A chillaxed yin to Bennington’s energised yang, Shinoda speaks with enormous passion about the voyage of discovery that occurs between albums, one which recently turned him into a fan of The Who. It was actually his passion for music blogs that helped him discover grime, which in turn led to one of their latest album’s stand-out songs, Good Goodbye. It sees them reunite with previous collaborator Pusha T, while also recruiting grime’s man of the moment Stormzy.

“It happened relatively recently, a couple of weeks before his album came out,” recalls Shinoda. “We didn’t think it was going to come together because he was so busy, but it did. We’d worked with Pusha before, you assume it’s going to happen, but Stormzy less so. We didn’t know what he would send in, [but] when he did, it was like, 'This is exactly right for the song, it’s awesome!'”

The upshot of this could, of course, help Linkin Park find new audiences - especially via streaming. It is, however, something both band and label are keen to stress is an organic decision, not a commercial one.

“All the collaborations that Linkin Park undertook for the album were creatively led, rather than designed to reach specific audiences,” explains Emily Caron, senior marketing manager, global marketing, WMG. “Kiiara was a huge Linkin Park fan and they just enthused about her voice when they met. They didn’t realise that Stormzy was as successful as he was when they first reached out to him, they just loved his sound.

“Of course, working with such artists does introduce Linkin Park to new fans and that’s great,” continues Caron. “But the vision of the album comes from the band wanting to try something new and to challenge the status quo, just as they’ve always done.”

Another example of this is Linkin Park opting to work with a host of co-writers this time, including Justin Parker, Eg White, Jon Green, Ross Golan, plus the aforementioned Tranter and Michaels.

“The people we were reaching out to was basically [just] looking at credits,” reveals Shinoda of their search criteria. “We looked for songs we knew had co-writers on them, and asked ourselves, 'Whose name shows up a lot? Whose name showed up more than once?' We reached out to Justin and Julia because it occurred to me that they have some variety. People talk about the super pop stuff in their catalogue, which they do have and they’re very good at. But I think they’re more versatile than that.”

Given that, at one point, Bennington says some of Linkin Park’s biggest hits are essentially “all pop songs” you have to wonder why they wanted to reach out in the first place. Was it just to learn ways of doing things?

“Yeah, absolutely,” nods Shinoda. “It’s fun. That’s part of the learning process. The unknown is exciting.”

 

 

The next stop of this unknown voyage will be to release One More Light into the world, a campaign which began back in February with the band hosting a Facebook Live session, where they delivered an exclusive performance and Q&A via the platform.

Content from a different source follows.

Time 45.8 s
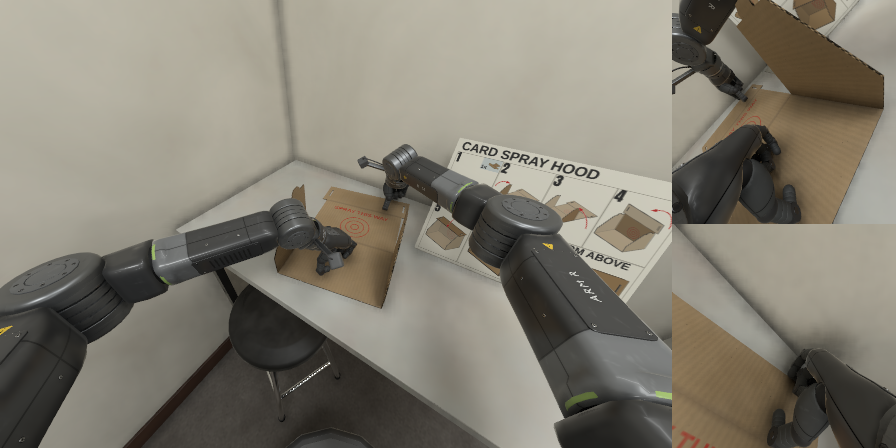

“They have always put a huge emphasis on communicating with their fans, and the internet and social media has enabled this to explode,” says Caron.

“They are the biggest band on Facebook, with 62 million likes, and have 8m subscribers to their YouTube channel. They’ve driven such huge numbers because they continue to connect, using social media channels for ongoing dialogue, responding to fan feedback and offering full involvement. We’ve worked with Linkin Park to maintain their social media presence and expand it onto platforms such as Instagram to reach the widest possible audience and are now working with YouTube and some great creators. But it’s the band that drives the process, they are hugely involved and it’s their authenticity that engages fans - and us!”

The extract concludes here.